Proteomic identification of predictive tissue biomarkers of sensitive to neoadjuvant chemotherapy in squamous cervical cancer.

AIMS: The regimens of neoadjuvant chemotherapy (NAC) in squamous cervical cancer (SCC) frequently use cisplatin combined with paclitaxel. Unfortunately, some cervical cancers show resistance to the principal chemotherapeutic agents in the treatment, decreasing the effectiveness of this therapy.
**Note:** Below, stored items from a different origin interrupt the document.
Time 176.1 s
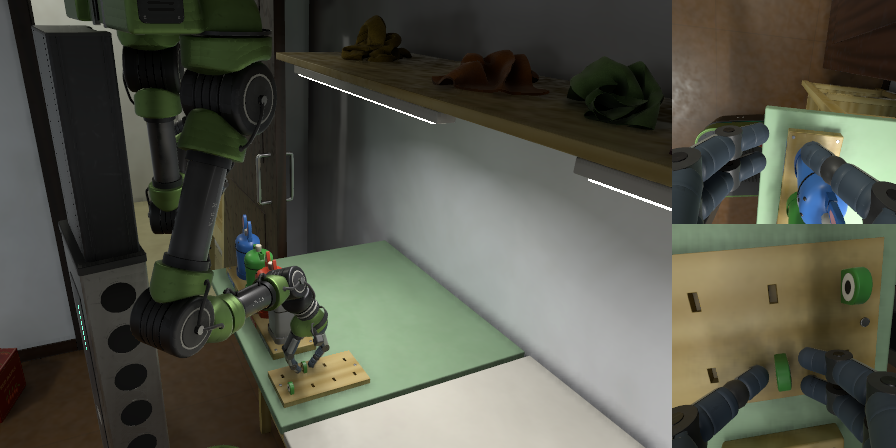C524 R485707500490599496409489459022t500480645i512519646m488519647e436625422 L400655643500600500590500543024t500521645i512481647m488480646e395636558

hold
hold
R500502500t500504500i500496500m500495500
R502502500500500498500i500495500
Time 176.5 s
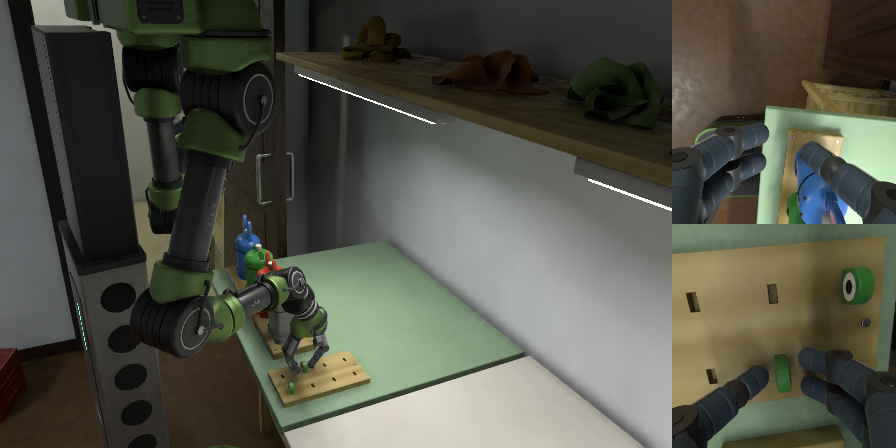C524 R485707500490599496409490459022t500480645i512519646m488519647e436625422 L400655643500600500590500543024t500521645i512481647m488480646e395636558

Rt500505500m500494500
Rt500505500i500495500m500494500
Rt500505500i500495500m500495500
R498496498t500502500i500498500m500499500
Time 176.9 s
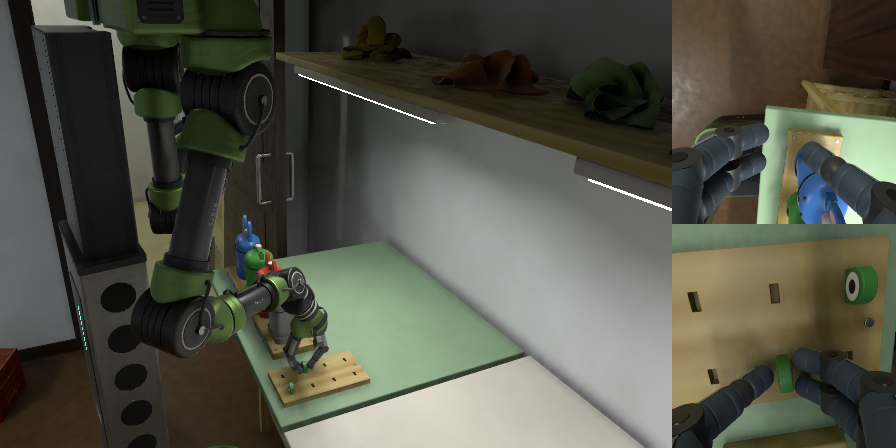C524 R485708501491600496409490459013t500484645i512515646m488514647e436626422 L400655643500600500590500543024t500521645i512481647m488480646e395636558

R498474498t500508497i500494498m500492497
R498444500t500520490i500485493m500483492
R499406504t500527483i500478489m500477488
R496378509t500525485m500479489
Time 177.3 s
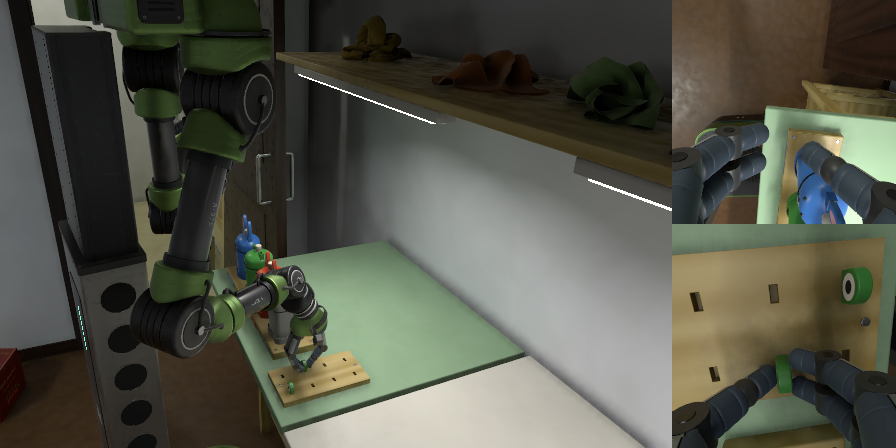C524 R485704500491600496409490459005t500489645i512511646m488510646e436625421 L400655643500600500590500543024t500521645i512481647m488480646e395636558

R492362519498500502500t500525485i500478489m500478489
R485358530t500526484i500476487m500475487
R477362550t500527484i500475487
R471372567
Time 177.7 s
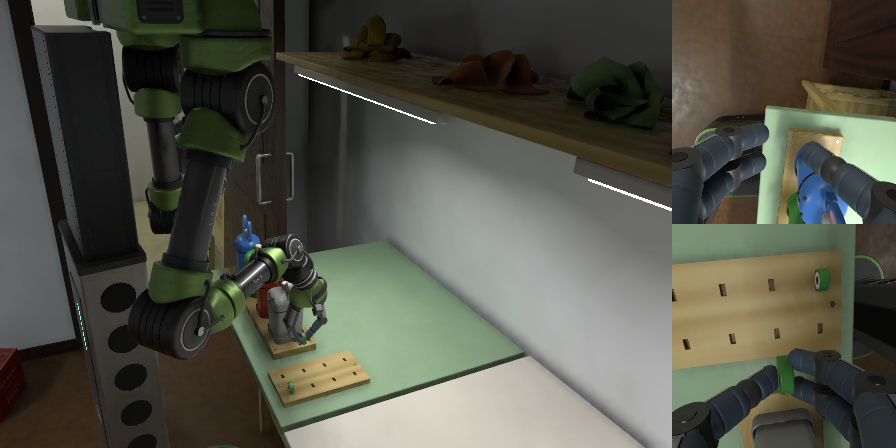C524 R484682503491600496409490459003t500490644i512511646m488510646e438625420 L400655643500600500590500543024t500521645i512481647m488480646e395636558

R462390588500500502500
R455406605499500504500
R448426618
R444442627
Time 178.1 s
The objective of this study was to search for predictive markers of response to NAC in patients with SCC. MAIN
METHODS: Two-dimensional gel electrophoresis (2-DE) accompanied by matrix-assisted laser desorption ionization time-of-flight tandem mass spectrometry (MALDI-TOF-MS) was used to analyze and identify differentially expressed proteins in ten cases of advanced cervical cancer patients receiving cisplatin-based NAC. Each of these patients received more than two cycles of NAC. Cell proliferation rate in cisplatin resistant human cervical cancer cell Hela/DDP and its parent cell Hela after treatment with Hsp70 inhibitor and/or cisplatin were tested by MTT assay. KEY
FINDINGS: Twelve protein spots changed in abundance, quantitative comparison of spot volumes showed that seven protein spots were up-regulated and five spots were down-regulated in the NAC non-responders compared to the NAC responders. These proteins are involved in various cellular processes essential for cell metabolism, migration and apoptotic signal transduction. The high-fold changes proteins of stathmin1, Hsp70 and pyruvate kinase isoform M2 were validated by Western blot analysis. Over-expression of Hsp70 inhibits the efficacy of cisplatin. Hsp70 inhibitor enhanced the sensitivity to cisplatin in both Hela and Hela/DDP cells. SIGNIFICANCE: The study found many candidate proteins involved in chemotherapy resistance/sensitivity, among them Hsp70 might be potential biomarkers to predict the efficacy of chemotherapy for SCC patients.